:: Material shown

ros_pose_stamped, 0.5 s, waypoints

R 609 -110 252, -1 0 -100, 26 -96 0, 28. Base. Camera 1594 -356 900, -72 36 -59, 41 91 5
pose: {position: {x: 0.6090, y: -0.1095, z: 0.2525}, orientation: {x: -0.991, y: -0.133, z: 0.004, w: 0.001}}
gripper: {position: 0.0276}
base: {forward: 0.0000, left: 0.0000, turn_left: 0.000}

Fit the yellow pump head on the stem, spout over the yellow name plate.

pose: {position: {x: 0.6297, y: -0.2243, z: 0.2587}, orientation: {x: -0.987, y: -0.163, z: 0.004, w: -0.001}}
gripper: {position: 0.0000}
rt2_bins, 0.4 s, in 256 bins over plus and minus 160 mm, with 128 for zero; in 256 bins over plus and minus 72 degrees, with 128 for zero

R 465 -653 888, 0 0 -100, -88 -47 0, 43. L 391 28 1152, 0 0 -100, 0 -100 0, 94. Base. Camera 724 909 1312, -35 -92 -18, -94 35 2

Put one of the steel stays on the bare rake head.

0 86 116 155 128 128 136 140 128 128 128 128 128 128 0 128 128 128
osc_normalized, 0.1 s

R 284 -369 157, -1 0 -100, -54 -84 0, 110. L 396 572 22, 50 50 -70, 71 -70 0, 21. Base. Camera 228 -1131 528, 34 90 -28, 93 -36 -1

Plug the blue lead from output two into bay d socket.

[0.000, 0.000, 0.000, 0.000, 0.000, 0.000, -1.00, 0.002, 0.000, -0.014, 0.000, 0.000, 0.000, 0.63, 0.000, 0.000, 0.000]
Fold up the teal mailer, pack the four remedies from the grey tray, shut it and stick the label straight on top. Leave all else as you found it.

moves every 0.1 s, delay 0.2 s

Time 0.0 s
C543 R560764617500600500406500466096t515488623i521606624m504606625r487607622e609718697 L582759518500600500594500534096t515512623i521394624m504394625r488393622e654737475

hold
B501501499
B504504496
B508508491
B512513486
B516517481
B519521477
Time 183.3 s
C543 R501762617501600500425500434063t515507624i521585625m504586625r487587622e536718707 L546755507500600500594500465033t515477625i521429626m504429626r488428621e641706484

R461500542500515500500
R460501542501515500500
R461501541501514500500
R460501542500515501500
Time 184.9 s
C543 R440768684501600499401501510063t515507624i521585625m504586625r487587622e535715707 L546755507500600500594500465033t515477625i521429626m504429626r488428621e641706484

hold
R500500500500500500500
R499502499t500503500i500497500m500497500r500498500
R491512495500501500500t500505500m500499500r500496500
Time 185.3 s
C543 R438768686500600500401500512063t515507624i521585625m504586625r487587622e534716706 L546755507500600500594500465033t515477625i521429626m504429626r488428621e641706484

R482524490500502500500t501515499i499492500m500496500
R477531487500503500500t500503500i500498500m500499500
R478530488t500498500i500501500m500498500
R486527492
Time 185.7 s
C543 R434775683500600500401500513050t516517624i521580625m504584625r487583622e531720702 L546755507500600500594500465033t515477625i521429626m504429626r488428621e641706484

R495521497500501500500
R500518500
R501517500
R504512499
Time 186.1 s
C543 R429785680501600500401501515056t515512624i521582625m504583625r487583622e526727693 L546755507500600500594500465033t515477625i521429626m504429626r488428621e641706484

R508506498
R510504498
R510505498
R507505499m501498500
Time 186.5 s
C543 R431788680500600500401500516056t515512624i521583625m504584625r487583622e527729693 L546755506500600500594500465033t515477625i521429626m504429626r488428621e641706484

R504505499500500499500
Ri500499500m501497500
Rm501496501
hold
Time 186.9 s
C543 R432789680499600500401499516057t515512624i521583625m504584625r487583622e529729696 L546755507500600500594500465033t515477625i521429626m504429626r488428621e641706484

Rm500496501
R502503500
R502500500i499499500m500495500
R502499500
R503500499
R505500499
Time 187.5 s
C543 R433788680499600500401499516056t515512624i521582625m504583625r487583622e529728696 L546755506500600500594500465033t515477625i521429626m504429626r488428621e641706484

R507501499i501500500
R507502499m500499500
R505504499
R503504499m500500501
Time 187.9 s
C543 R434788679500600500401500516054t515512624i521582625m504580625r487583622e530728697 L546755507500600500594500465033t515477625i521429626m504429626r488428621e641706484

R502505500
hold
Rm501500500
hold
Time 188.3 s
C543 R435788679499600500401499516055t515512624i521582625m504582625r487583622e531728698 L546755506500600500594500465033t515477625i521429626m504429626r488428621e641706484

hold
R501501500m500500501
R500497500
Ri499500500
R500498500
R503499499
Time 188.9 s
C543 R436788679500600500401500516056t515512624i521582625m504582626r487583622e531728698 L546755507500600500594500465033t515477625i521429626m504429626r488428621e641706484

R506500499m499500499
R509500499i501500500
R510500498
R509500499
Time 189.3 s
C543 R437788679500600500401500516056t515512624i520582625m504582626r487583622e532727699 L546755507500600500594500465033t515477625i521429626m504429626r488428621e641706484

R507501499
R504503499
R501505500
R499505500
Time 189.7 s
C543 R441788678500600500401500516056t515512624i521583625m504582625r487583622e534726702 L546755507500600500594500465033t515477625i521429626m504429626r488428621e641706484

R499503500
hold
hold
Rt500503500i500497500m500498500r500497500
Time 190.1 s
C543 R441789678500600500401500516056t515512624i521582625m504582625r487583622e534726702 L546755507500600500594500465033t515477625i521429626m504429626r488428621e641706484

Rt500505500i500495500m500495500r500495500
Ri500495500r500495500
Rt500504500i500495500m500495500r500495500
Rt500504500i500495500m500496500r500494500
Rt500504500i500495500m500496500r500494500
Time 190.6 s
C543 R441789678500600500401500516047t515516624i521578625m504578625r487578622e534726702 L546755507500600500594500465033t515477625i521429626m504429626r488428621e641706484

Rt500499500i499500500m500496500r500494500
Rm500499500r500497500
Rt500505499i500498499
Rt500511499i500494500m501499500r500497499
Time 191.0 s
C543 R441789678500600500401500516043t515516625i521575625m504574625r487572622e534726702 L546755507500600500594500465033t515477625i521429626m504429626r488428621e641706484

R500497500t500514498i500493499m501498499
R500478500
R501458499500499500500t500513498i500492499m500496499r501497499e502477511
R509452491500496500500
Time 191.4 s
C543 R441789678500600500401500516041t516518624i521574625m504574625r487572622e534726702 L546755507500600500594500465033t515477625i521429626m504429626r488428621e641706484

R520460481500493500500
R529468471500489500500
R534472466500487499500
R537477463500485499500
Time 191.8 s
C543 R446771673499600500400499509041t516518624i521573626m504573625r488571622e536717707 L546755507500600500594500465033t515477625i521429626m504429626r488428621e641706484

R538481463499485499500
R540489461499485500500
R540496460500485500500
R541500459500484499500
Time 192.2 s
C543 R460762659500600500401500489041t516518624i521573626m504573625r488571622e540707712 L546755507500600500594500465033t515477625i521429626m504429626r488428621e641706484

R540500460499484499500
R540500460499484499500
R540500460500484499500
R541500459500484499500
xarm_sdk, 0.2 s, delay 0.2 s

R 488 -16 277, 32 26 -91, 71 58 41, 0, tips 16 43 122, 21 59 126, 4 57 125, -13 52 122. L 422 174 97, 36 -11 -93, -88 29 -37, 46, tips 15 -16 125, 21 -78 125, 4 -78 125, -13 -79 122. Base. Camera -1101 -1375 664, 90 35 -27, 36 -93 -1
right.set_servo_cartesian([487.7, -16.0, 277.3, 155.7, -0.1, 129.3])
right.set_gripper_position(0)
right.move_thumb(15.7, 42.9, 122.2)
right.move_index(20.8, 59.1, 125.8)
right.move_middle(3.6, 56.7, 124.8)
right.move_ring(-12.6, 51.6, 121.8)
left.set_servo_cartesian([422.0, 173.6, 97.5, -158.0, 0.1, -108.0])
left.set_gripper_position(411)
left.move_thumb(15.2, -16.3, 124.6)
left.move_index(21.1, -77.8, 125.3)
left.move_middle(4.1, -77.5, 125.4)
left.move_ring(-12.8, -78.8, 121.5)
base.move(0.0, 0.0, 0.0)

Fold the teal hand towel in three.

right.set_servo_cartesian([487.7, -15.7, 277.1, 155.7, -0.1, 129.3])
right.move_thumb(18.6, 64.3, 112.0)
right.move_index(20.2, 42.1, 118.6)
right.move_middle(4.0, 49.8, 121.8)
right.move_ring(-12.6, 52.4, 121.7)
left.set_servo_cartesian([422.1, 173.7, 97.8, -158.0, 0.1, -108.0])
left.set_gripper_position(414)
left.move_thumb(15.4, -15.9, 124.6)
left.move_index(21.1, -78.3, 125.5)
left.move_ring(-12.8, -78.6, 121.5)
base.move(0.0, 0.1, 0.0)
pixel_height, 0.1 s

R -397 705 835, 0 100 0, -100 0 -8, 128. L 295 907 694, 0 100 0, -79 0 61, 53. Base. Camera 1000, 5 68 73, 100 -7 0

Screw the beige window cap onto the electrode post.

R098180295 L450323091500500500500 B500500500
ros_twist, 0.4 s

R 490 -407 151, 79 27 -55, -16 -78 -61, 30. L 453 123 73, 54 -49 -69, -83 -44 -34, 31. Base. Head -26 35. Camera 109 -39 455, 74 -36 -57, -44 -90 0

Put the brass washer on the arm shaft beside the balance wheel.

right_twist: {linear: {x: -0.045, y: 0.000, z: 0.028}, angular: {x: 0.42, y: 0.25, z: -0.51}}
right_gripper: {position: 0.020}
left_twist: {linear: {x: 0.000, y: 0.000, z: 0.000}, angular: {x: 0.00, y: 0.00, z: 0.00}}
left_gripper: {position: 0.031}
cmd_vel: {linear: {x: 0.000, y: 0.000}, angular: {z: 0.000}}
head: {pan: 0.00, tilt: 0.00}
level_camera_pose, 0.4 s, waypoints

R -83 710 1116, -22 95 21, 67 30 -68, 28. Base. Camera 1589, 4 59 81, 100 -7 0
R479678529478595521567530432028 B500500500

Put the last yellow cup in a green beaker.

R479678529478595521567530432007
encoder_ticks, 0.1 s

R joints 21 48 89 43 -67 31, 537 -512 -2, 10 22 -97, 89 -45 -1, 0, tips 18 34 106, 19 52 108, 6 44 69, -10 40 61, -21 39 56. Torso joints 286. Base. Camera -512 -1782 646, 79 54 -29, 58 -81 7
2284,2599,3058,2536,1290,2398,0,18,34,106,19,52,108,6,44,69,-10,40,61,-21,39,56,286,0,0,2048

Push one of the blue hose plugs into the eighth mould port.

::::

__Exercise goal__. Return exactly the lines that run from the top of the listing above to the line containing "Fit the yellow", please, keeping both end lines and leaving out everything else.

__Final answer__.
ros_pose_stamped, 0.5 s, waypoints

R 609 -110 252, -1 0 -100, 26 -96 0, 28. Base. Camera 1594 -356 900, -72 36 -59, 41 91 5
pose: {position: {x: 0.6090, y: -0.1095, z: 0.2525}, orientation: {x: -0.991, y: -0.133, z: 0.004, w: 0.001}}
gripper: {position: 0.0276}
base: {forward: 0.0000, left: 0.0000, turn_left: 0.000}

Fit the yellow pump head on the stem, spout over the yellow name plate.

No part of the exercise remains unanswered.